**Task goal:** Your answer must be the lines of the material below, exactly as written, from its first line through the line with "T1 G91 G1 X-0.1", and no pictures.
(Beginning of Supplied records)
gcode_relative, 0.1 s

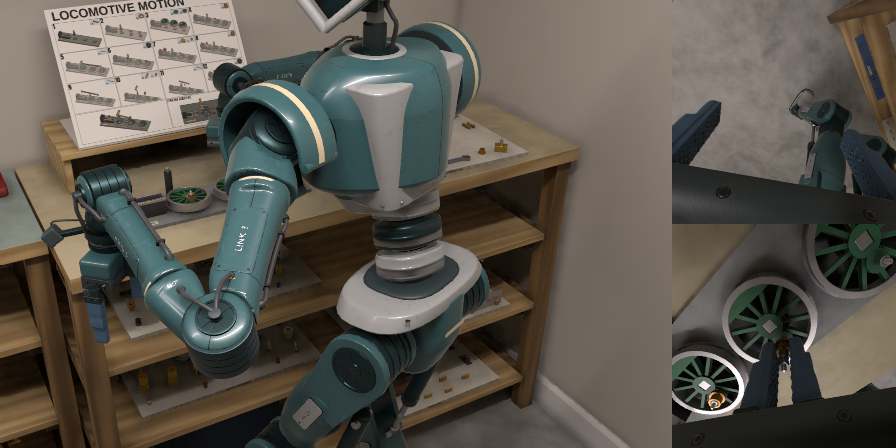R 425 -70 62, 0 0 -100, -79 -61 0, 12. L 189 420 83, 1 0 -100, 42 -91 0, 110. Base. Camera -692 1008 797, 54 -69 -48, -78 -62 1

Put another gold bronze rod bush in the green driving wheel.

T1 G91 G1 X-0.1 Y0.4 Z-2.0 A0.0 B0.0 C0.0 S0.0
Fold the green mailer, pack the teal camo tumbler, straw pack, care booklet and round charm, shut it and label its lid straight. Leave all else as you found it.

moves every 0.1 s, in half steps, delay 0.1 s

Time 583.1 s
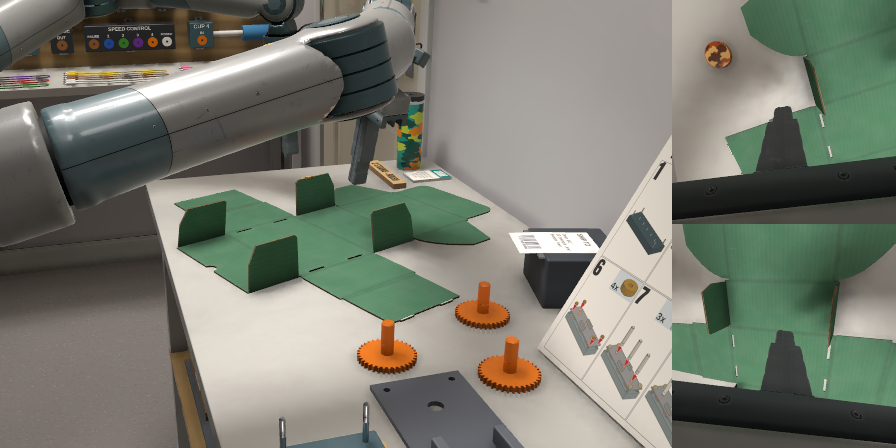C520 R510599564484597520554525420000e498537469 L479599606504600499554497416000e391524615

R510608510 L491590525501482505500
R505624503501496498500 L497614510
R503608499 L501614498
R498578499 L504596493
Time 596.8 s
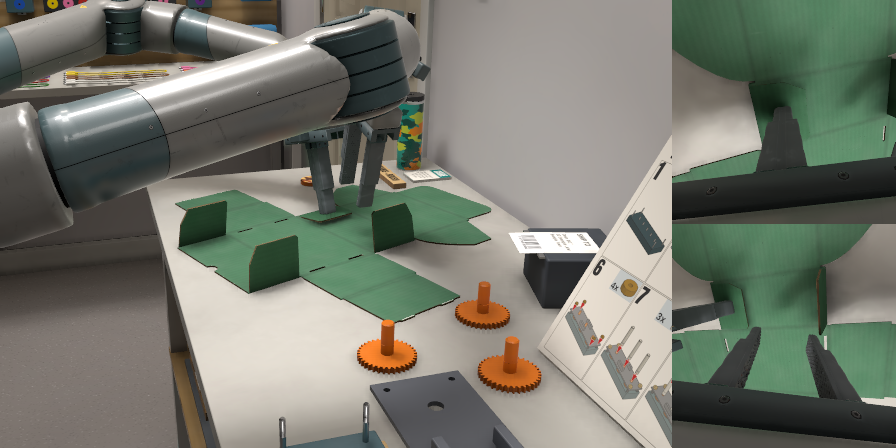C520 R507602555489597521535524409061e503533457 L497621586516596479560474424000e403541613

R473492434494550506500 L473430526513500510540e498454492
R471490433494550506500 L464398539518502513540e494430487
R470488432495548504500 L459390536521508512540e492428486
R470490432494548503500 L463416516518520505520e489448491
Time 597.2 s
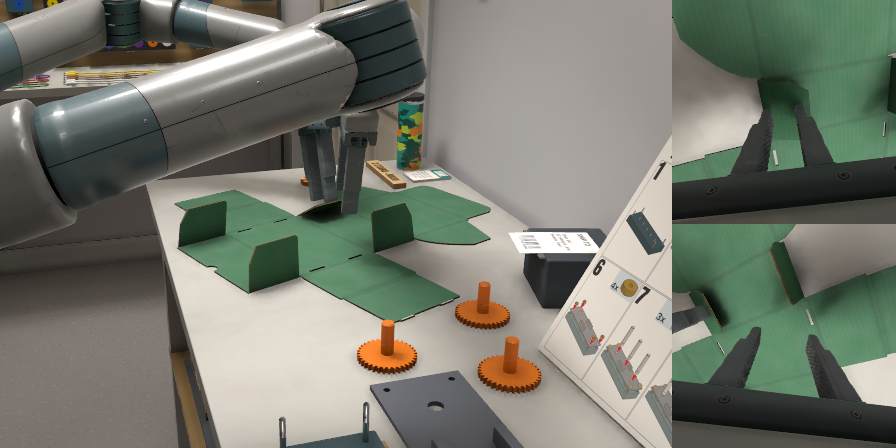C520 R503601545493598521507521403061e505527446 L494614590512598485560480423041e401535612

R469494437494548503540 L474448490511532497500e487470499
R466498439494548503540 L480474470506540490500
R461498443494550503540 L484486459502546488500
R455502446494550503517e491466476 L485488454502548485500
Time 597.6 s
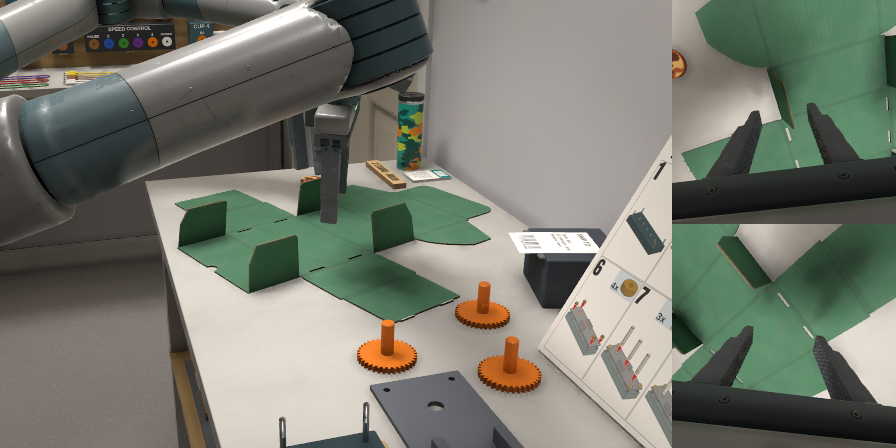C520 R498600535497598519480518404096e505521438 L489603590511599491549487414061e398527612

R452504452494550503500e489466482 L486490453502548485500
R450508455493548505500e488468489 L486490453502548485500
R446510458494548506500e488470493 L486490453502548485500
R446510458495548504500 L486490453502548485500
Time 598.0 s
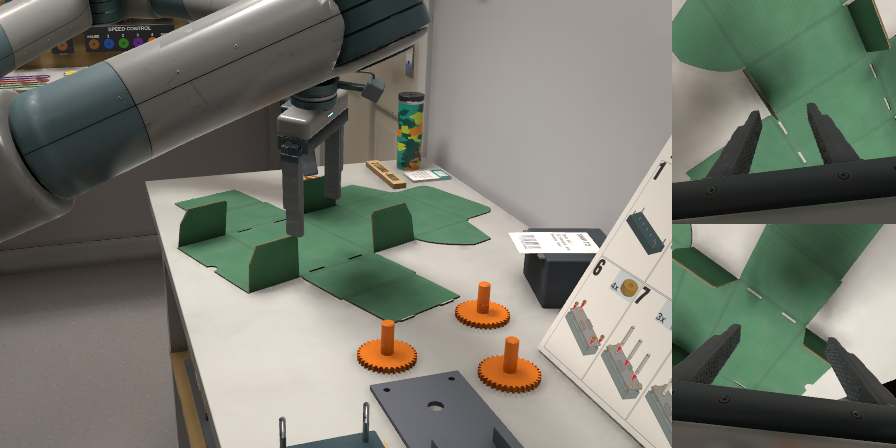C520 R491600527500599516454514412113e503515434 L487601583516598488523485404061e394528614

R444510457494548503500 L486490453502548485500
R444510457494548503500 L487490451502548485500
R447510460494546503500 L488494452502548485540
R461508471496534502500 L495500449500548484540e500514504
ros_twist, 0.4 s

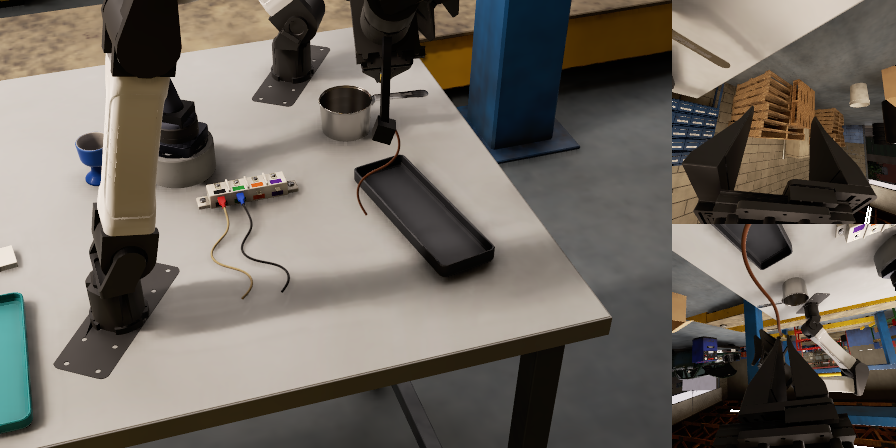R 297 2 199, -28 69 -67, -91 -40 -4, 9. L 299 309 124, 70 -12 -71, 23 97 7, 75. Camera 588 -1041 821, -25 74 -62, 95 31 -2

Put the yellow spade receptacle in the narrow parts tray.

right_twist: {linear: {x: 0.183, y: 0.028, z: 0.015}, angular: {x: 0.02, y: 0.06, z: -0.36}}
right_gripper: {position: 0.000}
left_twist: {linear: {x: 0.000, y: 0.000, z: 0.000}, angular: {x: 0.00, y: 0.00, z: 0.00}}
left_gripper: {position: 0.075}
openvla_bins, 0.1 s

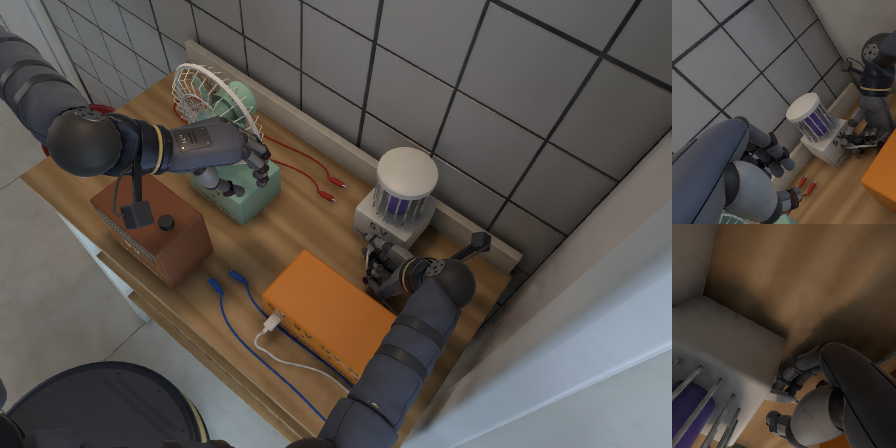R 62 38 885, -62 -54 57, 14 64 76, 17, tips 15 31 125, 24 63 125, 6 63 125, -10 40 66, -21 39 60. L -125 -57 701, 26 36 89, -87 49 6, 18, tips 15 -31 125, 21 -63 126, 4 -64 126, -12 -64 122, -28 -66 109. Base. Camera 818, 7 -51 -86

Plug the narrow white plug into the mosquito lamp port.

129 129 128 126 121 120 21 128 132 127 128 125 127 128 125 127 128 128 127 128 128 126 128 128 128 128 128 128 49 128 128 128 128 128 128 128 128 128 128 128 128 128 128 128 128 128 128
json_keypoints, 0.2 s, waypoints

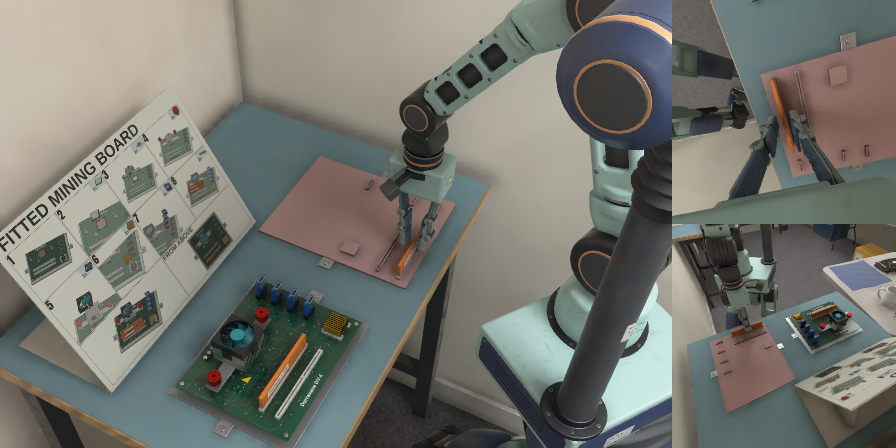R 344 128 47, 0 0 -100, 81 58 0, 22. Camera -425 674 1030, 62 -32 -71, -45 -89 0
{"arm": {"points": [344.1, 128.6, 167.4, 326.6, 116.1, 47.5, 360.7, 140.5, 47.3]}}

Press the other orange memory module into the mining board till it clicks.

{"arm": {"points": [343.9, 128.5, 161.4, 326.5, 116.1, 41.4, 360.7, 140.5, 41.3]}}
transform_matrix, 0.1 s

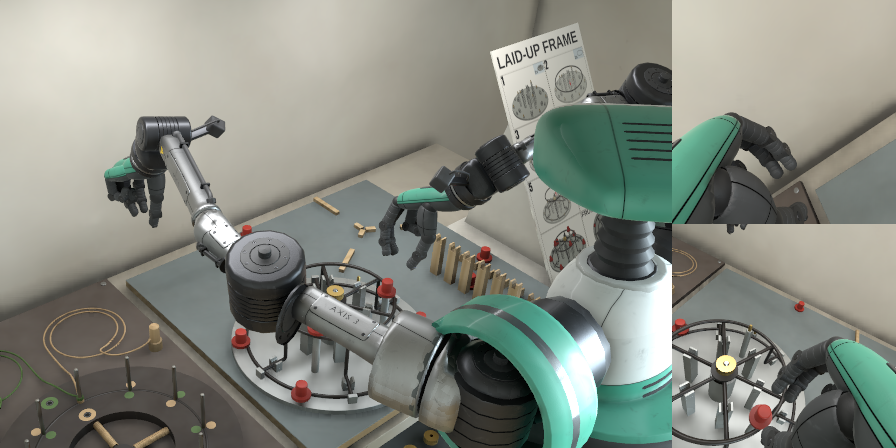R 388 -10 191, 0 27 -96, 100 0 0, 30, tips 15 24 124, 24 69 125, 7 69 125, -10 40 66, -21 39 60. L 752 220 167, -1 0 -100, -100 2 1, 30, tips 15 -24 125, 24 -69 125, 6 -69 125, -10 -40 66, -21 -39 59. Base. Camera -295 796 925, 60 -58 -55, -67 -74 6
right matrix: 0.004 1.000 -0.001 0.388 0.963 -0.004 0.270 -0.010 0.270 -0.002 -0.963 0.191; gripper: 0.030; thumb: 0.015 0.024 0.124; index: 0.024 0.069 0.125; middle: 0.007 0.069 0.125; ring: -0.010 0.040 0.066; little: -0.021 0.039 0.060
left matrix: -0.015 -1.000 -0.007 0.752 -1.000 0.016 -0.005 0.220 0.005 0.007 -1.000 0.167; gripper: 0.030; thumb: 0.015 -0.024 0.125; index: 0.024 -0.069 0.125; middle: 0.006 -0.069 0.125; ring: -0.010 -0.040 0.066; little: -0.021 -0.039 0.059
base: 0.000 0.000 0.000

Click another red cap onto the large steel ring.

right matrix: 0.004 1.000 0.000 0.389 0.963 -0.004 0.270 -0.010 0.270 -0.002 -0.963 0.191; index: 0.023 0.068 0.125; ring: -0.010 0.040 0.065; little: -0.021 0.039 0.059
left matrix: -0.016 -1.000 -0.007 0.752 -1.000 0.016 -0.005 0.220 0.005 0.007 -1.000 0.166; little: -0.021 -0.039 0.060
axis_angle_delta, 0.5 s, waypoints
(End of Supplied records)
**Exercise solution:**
gcode_relative, 0.1 s

R 425 -70 62, 0 0 -100, -79 -61 0, 12. L 189 420 83, 1 0 -100, 42 -91 0, 110. Base. Camera -692 1008 797, 54 -69 -48, -78 -62 1

Put another gold bronze rod bush in the green driving wheel.

T1 G91 G1 X-0.1 Y0.4 Z-2.0 A0.0 B0.0 C0.0 S0.0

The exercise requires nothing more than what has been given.